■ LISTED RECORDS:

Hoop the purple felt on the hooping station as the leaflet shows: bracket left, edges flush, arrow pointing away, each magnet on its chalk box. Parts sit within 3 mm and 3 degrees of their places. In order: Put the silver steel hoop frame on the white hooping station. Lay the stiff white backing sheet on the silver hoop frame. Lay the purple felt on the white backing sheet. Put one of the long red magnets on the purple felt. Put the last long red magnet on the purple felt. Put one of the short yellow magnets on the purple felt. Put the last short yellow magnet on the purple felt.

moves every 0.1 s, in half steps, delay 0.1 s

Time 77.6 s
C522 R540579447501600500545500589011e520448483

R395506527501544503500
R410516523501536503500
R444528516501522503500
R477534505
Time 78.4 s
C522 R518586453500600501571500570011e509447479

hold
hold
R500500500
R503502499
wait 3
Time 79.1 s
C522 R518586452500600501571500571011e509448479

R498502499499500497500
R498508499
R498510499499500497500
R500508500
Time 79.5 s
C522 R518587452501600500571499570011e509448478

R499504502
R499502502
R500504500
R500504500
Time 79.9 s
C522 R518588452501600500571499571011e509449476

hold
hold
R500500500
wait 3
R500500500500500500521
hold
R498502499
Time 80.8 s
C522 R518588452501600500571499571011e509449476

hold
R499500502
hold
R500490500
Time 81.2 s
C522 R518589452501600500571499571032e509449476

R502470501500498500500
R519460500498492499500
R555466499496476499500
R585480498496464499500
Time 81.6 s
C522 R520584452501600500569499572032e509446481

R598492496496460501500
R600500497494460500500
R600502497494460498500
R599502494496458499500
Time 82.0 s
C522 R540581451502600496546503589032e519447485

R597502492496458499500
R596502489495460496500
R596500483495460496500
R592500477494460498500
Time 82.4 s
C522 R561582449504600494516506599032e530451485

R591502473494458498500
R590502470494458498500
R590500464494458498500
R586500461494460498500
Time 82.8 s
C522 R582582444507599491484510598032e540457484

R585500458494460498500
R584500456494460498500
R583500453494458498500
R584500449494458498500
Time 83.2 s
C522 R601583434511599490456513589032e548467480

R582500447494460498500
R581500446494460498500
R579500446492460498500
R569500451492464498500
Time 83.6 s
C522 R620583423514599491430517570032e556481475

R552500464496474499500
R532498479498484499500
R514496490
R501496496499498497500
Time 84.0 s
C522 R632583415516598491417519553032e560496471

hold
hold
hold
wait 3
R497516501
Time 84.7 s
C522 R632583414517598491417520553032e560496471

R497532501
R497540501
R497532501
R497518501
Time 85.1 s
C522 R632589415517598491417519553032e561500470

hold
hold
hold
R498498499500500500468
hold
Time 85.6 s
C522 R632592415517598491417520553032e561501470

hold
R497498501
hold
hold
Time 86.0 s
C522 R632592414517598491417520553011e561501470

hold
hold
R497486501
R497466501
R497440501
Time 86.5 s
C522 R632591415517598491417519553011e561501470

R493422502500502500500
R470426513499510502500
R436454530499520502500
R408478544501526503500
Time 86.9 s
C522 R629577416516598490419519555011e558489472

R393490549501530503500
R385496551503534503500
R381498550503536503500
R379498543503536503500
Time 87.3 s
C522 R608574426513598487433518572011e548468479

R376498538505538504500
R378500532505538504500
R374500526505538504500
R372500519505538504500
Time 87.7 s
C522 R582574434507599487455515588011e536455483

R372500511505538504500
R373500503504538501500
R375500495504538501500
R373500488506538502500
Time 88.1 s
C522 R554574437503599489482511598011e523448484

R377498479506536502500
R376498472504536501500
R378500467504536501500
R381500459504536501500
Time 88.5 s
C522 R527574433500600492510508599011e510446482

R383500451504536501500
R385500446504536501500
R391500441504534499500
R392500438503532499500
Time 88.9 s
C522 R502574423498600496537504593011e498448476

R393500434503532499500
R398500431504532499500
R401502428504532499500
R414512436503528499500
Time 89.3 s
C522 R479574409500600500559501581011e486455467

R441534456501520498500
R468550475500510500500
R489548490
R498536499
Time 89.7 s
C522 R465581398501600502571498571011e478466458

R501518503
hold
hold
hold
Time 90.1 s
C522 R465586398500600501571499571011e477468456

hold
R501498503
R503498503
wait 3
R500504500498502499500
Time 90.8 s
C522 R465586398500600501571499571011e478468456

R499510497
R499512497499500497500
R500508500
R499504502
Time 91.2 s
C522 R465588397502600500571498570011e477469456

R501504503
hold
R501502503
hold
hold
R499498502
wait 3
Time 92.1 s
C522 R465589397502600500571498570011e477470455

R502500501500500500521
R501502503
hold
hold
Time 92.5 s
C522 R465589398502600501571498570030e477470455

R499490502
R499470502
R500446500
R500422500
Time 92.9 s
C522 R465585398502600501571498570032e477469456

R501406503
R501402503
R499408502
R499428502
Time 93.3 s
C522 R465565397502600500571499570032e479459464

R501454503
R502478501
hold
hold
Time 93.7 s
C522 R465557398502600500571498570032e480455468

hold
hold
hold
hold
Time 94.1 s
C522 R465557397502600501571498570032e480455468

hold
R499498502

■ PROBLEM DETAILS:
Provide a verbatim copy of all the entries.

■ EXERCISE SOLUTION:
Hoop the purple felt on the hooping station as the leaflet shows: bracket left, edges flush, arrow pointing away, each magnet on its chalk box. Parts sit within 3 mm and 3 degrees of their places. In order: Put the silver steel hoop frame on the white hooping station. Lay the stiff white backing sheet on the silver hoop frame. Lay the purple felt on the white backing sheet. Put one of the long red magnets on the purple felt. Put the last long red magnet on the purple felt. Put one of the short yellow magnets on the purple felt. Put the last short yellow magnet on the purple felt.

moves every 0.1 s, in half steps, delay 0.1 s

Time 77.6 s
C522 R540579447501600500545500589011e520448483

R395506527501544503500
R410516523501536503500
R444528516501522503500
R477534505
Time 78.4 s
C522 R518586453500600501571500570011e509447479

hold
hold
R500500500
R503502499
wait 3
Time 79.1 s
C522 R518586452500600501571500571011e509448479

R498502499499500497500
R498508499
R498510499499500497500
R500508500
Time 79.5 s
C522 R518587452501600500571499570011e509448478

R499504502
R499502502
R500504500
R500504500
Time 79.9 s
C522 R518588452501600500571499571011e509449476

hold
hold
R500500500
wait 3
R500500500500500500521
hold
R498502499
Time 80.8 s
C522 R518588452501600500571499571011e509449476

hold
R499500502
hold
R500490500
Time 81.2 s
C522 R518589452501600500571499571032e509449476

R502470501500498500500
R519460500498492499500
R555466499496476499500
R585480498496464499500
Time 81.6 s
C522 R520584452501600500569499572032e509446481

R598492496496460501500
R600500497494460500500
R600502497494460498500
R599502494496458499500
Time 82.0 s
C522 R540581451502600496546503589032e519447485

R597502492496458499500
R596502489495460496500
R596500483495460496500
R592500477494460498500
Time 82.4 s
C522 R561582449504600494516506599032e530451485

R591502473494458498500
R590502470494458498500
R590500464494458498500
R586500461494460498500
Time 82.8 s
C522 R582582444507599491484510598032e540457484

R585500458494460498500
R584500456494460498500
R583500453494458498500
R584500449494458498500
Time 83.2 s
C522 R601583434511599490456513589032e548467480

R582500447494460498500
R581500446494460498500
R579500446492460498500
R569500451492464498500
Time 83.6 s
C522 R620583423514599491430517570032e556481475

R552500464496474499500
R532498479498484499500
R514496490
R501496496499498497500
Time 84.0 s
C522 R632583415516598491417519553032e560496471

hold
hold
hold
wait 3
R497516501
Time 84.7 s
C522 R632583414517598491417520553032e560496471

R497532501
R497540501
R497532501
R497518501
Time 85.1 s
C522 R632589415517598491417519553032e561500470

hold
hold
hold
R498498499500500500468
hold
Time 85.6 s
C522 R632592415517598491417520553032e561501470

hold
R497498501
hold
hold
Time 86.0 s
C522 R632592414517598491417520553011e561501470

hold
hold
R497486501
R497466501
R497440501
Time 86.5 s
C522 R632591415517598491417519553011e561501470

R493422502500502500500
R470426513499510502500
R436454530499520502500
R408478544501526503500
Time 86.9 s
C522 R629577416516598490419519555011e558489472

R393490549501530503500
R385496551503534503500
R381498550503536503500
R379498543503536503500
Time 87.3 s
C522 R608574426513598487433518572011e548468479

R376498538505538504500
R378500532505538504500
R374500526505538504500
R372500519505538504500
Time 87.7 s
C522 R582574434507599487455515588011e536455483

R372500511505538504500
R373500503504538501500
R375500495504538501500
R373500488506538502500
Time 88.1 s
C522 R554574437503599489482511598011e523448484

R377498479506536502500
R376498472504536501500
R378500467504536501500
R381500459504536501500
Time 88.5 s
C522 R527574433500600492510508599011e510446482

R383500451504536501500
R385500446504536501500
R391500441504534499500
R392500438503532499500
Time 88.9 s
C522 R502574423498600496537504593011e498448476

R393500434503532499500
R398500431504532499500
R401502428504532499500
R414512436503528499500
Time 89.3 s
C522 R479574409500600500559501581011e486455467

R441534456501520498500
R468550475500510500500
R489548490
R498536499
Time 89.7 s
C522 R465581398501600502571498571011e478466458

R501518503
hold
hold
hold
Time 90.1 s
C522 R465586398500600501571499571011e477468456

hold
R501498503
R503498503
wait 3
R500504500498502499500
Time 90.8 s
C522 R465586398500600501571499571011e478468456

R499510497
R499512497499500497500
R500508500
R499504502
Time 91.2 s
C522 R465588397502600500571498570011e477469456

R501504503
hold
R501502503
hold
hold
R499498502
wait 3
Time 92.1 s
C522 R465589397502600500571498570011e477470455

R502500501500500500521
R501502503
hold
hold
Time 92.5 s
C522 R465589398502600501571498570030e477470455

R499490502
R499470502
R500446500
R500422500
Time 92.9 s
C522 R465585398502600501571498570032e477469456

R501406503
R501402503
R499408502
R499428502
Time 93.3 s
C522 R465565397502600500571499570032e479459464

R501454503
R502478501
hold
hold
Time 93.7 s
C522 R465557398502600500571498570032e480455468

hold
hold
hold
hold
Time 94.1 s
C522 R465557397502600501571498570032e480455468

hold
R499498502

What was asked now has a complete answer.